The Old Cal Shakes Stage in Orinda is Finally Back, With New 15-Year Tenant
ORINDA, CALIFORNIA – After a too-long wait, performers will once again tread the boards of Cal Shakes’ former theater in Orinda.
The former Cal Shakes amphitheater in the Orinda hills has officially reopened under a new name: Siesta Valley Bowl. The venue, long known as Bruns Amphitheater and remembered by generations of Bay Area theatergoers as the outdoor home of California Shakespeare Theater, is now beginning a new life as an open-air concert and performing arts venue.
For anyone who ever picnicked before a summer show, watched actors perform under the trees, or simply wondered what would happen to the space after Cal Shakes shut down, this is a big local development.
It is not Cal Shakes returning in its old form. The nonprofit theater company dissolved in 2024 after years of financial pressure. But the stage itself — the actual outdoor amphitheater tucked into the hills near Orinda — is back in use.
And the first chapter is music.

Siesta Valley Bowl held a soft launch on May 30 and opened its inaugural season on June 5 with Jonathan Richman, the famously idiosyncratic singer-songwriter and former frontman of The Modern Lovers.
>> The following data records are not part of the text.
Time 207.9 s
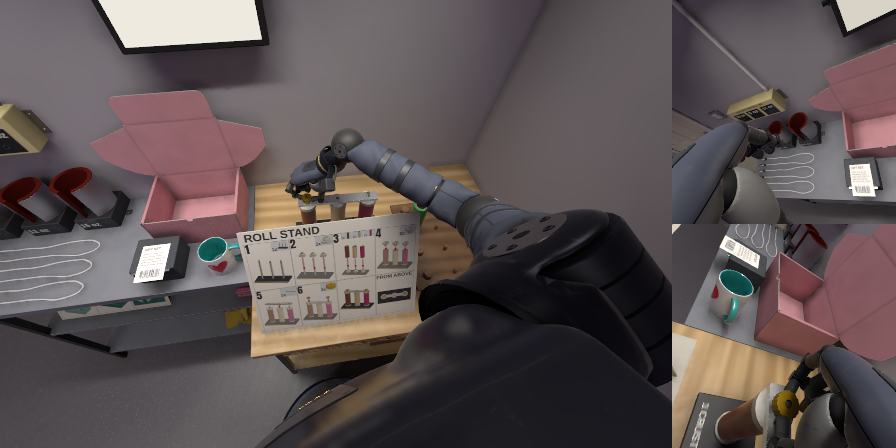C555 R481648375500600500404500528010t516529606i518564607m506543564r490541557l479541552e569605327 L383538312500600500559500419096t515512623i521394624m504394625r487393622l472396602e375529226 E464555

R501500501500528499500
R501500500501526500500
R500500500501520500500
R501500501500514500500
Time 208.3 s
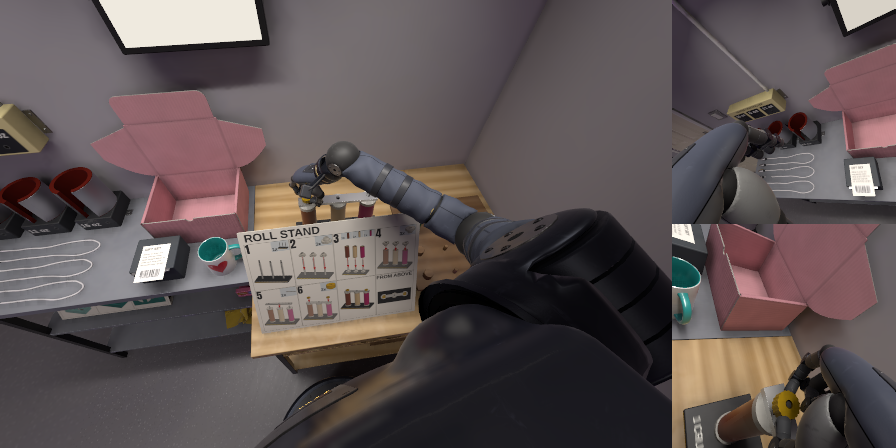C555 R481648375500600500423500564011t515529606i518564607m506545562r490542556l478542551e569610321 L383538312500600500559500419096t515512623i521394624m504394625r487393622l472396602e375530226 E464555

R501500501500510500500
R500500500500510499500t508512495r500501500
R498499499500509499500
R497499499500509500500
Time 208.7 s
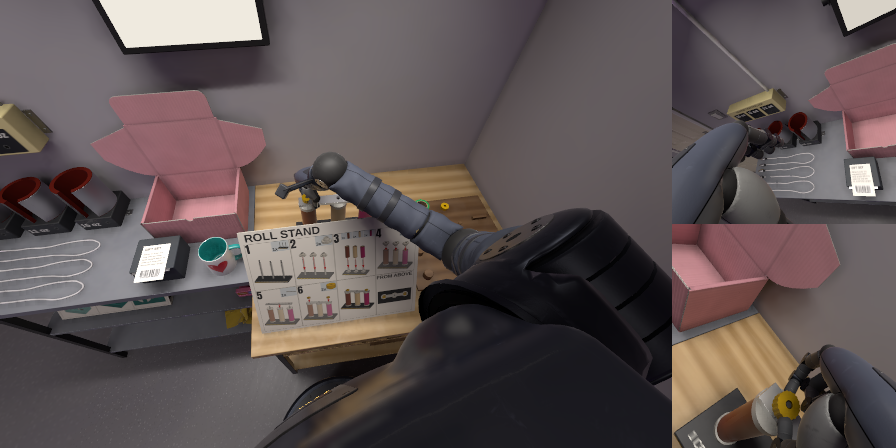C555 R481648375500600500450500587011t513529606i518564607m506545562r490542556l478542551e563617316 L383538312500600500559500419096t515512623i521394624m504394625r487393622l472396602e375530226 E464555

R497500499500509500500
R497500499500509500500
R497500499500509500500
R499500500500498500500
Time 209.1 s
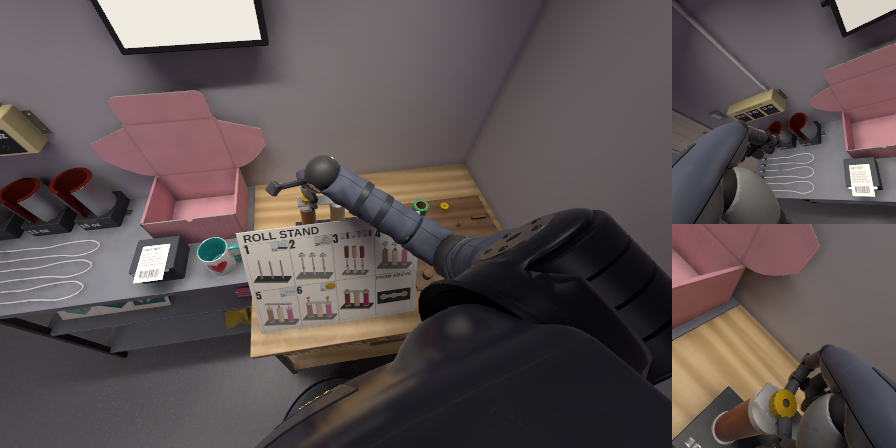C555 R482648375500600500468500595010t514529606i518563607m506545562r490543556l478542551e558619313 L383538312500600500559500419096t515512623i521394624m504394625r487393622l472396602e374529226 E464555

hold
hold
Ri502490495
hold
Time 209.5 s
The venue is now rolling out a full season of concerts that runs through October.
The upcoming lineup includes The Breaks and The Headhunters on July 2, DakhaBrakha on July 23, Stanley Clarke on July 25, Jake Shimabukuro on Aug. 7, Rebirth Brass Band and The Soul Rebels on Aug. 8, Earthless on Aug. 21, Beats Antique on Sept. 12, Jerry’s Middle Finger on Sept. 19, Cecile McLorin Salvant on Sept. 22, Al Di Meola on Sept. 26, Steep Canyon Rangers on Oct. 16, and Super Diamond on Oct. 24.
That is a very different calendar from the old Shakespeare summers, but it also gives the space something it badly needed: regular public life again.
The property is owned by the East Bay Municipal Utility District, which approved a 15-year lease last fall with the nonprofit Siesta Valley Foundation. The agreement gives the foundation control of the 9-acre amphitheater property and sets up the venue as a performing arts campus with concerts, theater, community events, environmental education, and conservation work.
EBMUD described the plan as a way to preserve a regional arts landmark while adding community and watershed education uses. The agreement also calls for an EBMUD native plant and bird garden and a Watershed Community Center. So you can learn about your water supply and ecology while also enjoying great music!
As great as the theater itself was, part of the magic of Cal Shakes was always the setting, of course. The venue sits in the Berkeley-Orinda hills and has stunning views behind the main stage.

Cal Shakes’ closure left a real hole in the local arts landscape. The organization had roots going back 50 years and built the Bruns Memorial Amphitheater in 1991, giving the company a permanent outdoor home. For decades, audiences came to Orinda for Shakespeare and other classics under the stars.
The new version of the venue appears to be aiming wider. Siesta Valley Foundation says its mission includes culture, conservation, and community, with live music, theater, film, dance, public gathering spaces, educational workshops, and watershed stewardship.
For now, though, the concert calendar is the most visible sign of life. The first announced season focuses heavily into music, with jazz, funk, world music, bluegrass, brass bands, psychedelic rock, and tribute acts all on the schedule. It is a surprisingly ambitious first run for a venue that many locals feared might stay dark for years.
The venue is intimate by modern concert standards. EBMUD previously listed the amphitheater capacity at 540 seated or 750 standing, while Siesta Valley Bowl has described itself as a 1,000-person outdoor amphitheater.
There are also practical details for anyone thinking about going. Siesta Valley Bowl is a cashless venue, according to current ticketing information. On-site parking is sold separately, and overflow parking is available at Orinda BART, with shuttle or rideshare options from there.
For a site that could easily have become a sad local memory, that is a very good outcome. The old Cal Shakes stage is back. Now it has to prove what its next act will be.